Barbour and New Era debut weatherproof caps, Japan-only spring launch
Barbour turned its waxed-weather logic into a New Era 9TWENTY and Adventure Hat, a Japan-only drop priced from ¥7,700. The move signals heritage fabric migrating into headwear.

Barbour’s first collaboration with New Era did something sharper than simply stamping two logos on a cap. It translated Barbour’s weatherproof instinct, the same practical DNA that made wax cotton famous, into New Era’s most wearable head shapes: the 9TWENTY and the Adventure Hat. That matters because the collaboration is not chasing runway novelty. It is making a case for headwear that can move between city errands and wet, windy weekends without losing its workwear credibility.
The capsule launched as a Japan-only release, with advance reservations opening on April 21 and retail sales set for April 28. Barbour described it as the first collaboration between the two brands, and that first meeting was built around function. Both styles use a two-layer construction with water-repellent and moisture-permeable fabric, plus breathable mesh lining. In other words, these are not decorative caps pretending to be outdoor gear. They are built to handle actual weather, the kind that makes a flat-brim fashion cap feel like a mistake.
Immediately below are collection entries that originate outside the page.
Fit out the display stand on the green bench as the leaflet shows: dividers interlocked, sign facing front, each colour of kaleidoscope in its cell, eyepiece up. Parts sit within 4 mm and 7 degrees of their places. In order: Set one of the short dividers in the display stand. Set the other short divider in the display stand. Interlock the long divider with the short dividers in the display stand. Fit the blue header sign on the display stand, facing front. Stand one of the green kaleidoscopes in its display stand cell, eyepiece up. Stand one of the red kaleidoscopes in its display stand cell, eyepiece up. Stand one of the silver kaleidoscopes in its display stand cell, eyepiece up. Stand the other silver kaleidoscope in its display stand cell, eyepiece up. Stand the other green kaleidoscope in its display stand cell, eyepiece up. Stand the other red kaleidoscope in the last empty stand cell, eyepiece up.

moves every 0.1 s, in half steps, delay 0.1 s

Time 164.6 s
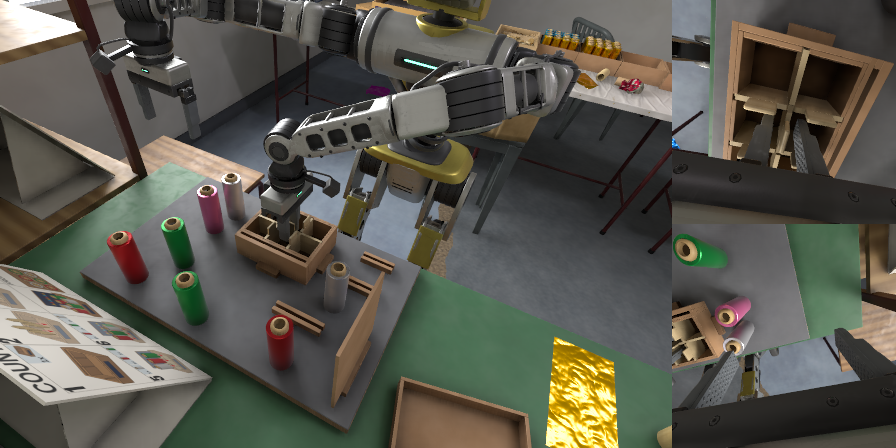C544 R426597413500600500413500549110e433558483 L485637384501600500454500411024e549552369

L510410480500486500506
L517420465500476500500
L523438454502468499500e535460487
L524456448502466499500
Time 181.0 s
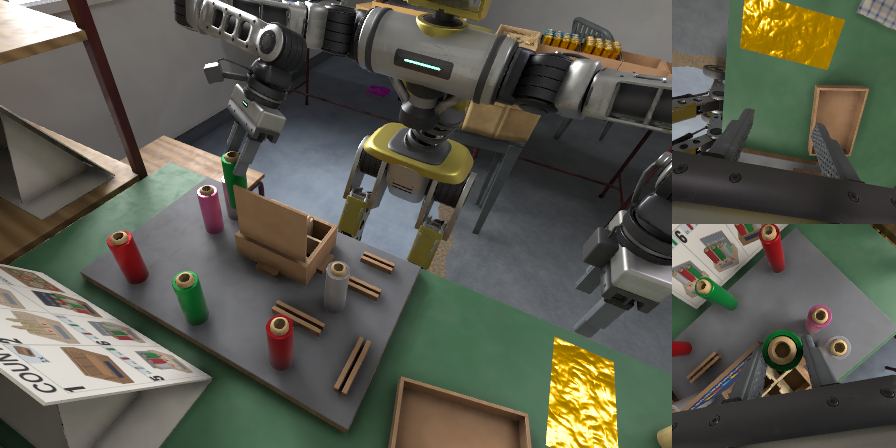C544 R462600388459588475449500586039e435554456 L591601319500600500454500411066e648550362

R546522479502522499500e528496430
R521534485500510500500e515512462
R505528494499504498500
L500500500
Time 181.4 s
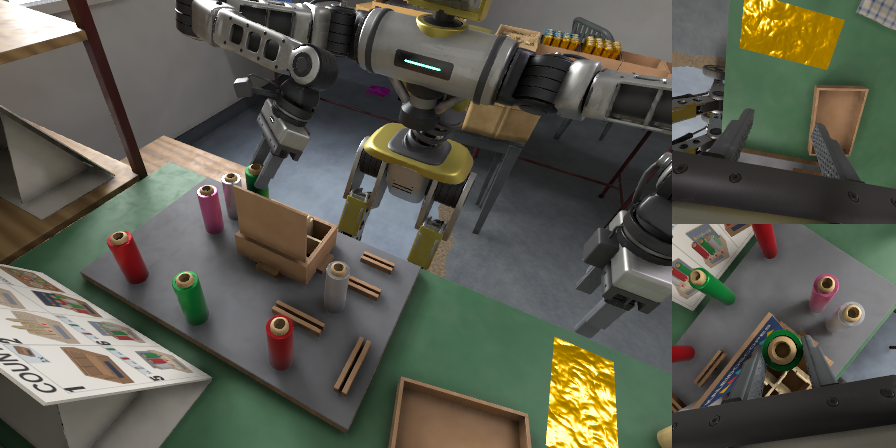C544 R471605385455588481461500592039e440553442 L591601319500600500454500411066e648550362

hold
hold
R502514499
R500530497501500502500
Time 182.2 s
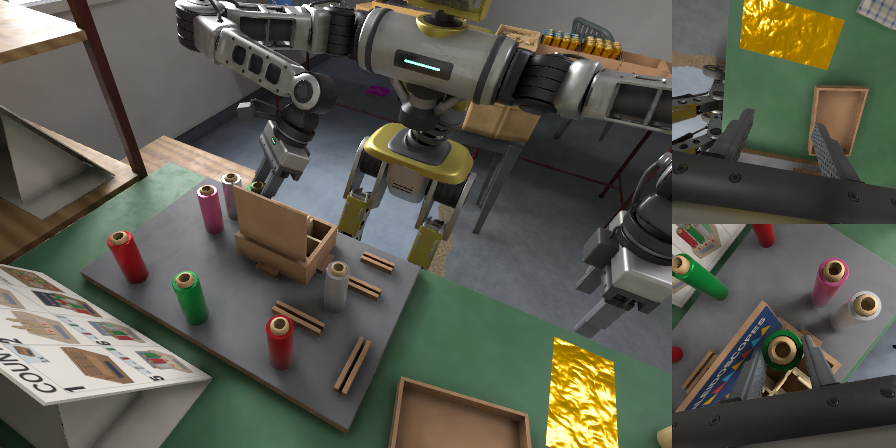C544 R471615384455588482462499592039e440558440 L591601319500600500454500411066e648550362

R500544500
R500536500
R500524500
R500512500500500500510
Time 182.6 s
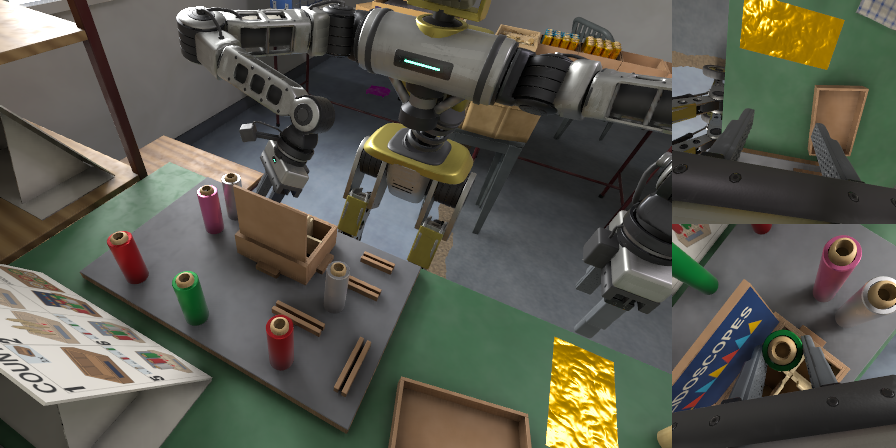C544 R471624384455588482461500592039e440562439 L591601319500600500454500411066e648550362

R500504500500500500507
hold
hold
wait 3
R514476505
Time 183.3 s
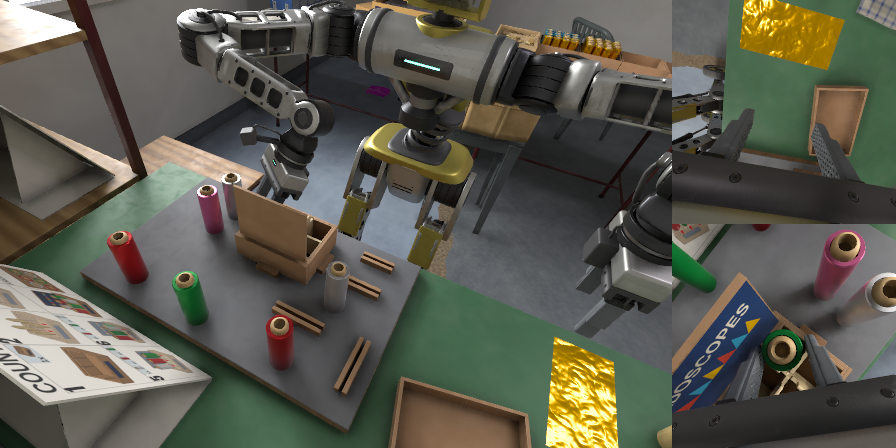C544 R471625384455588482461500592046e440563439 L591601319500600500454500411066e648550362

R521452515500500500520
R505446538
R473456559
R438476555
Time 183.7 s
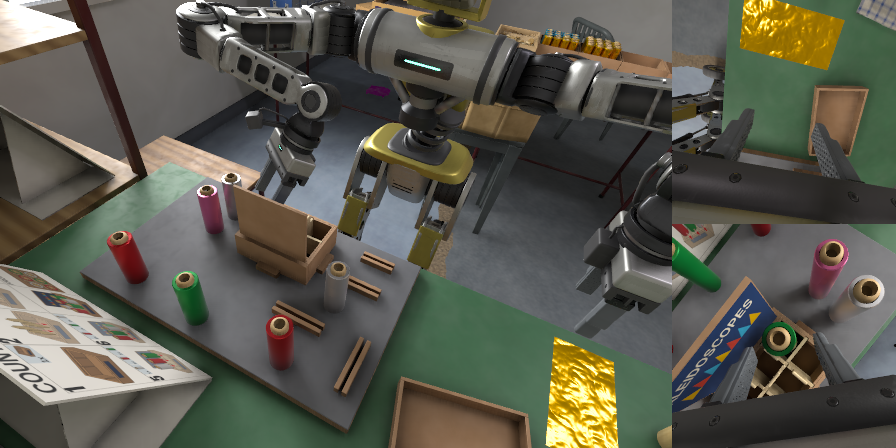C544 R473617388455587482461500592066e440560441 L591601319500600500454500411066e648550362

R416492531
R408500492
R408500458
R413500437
The lineup kept to two silhouettes. New Era’s 9TWENTY, an unstructured adjustable cap that has become one of the brand’s most recognizable everyday shapes, arrived alongside the Adventure Hat, a more trail-ready option with a brim that reads outdoors first and styling piece second. Both came in black, navy and olive, which is exactly the right palette for a collaboration this grounded. No neon, no unnecessary color play, just the shades that make sense if you are thinking about field jackets, rain shells and the rest of the Barbour wardrobe.
The pricing also tells the story. The 9TWENTY landed at ¥7,700 in Japan, while the Adventure Hat was set at ¥9,900. That puts the collaboration in a lane above a basic cotton cap, but still within reach for a piece that brings weather protection and brand pedigree together. For readers who already treat a cap as part of a daily uniform, the value is in the construction, not the logo count.
The partnership also fits neatly into both brands’ long histories. Barbour was founded in 1894 and remains identified with its iconic wax cotton outerwear; New Era began in 1920 and built its reputation as Major League Baseball’s official on-field cap supplier. Barbour already sells a waxed sports cap in its own assortment, so this collaboration feels less like a pivot than an extension, pushing heritage outerwear fabric into a sport-meets-workwear lane where practicality is the real luxury.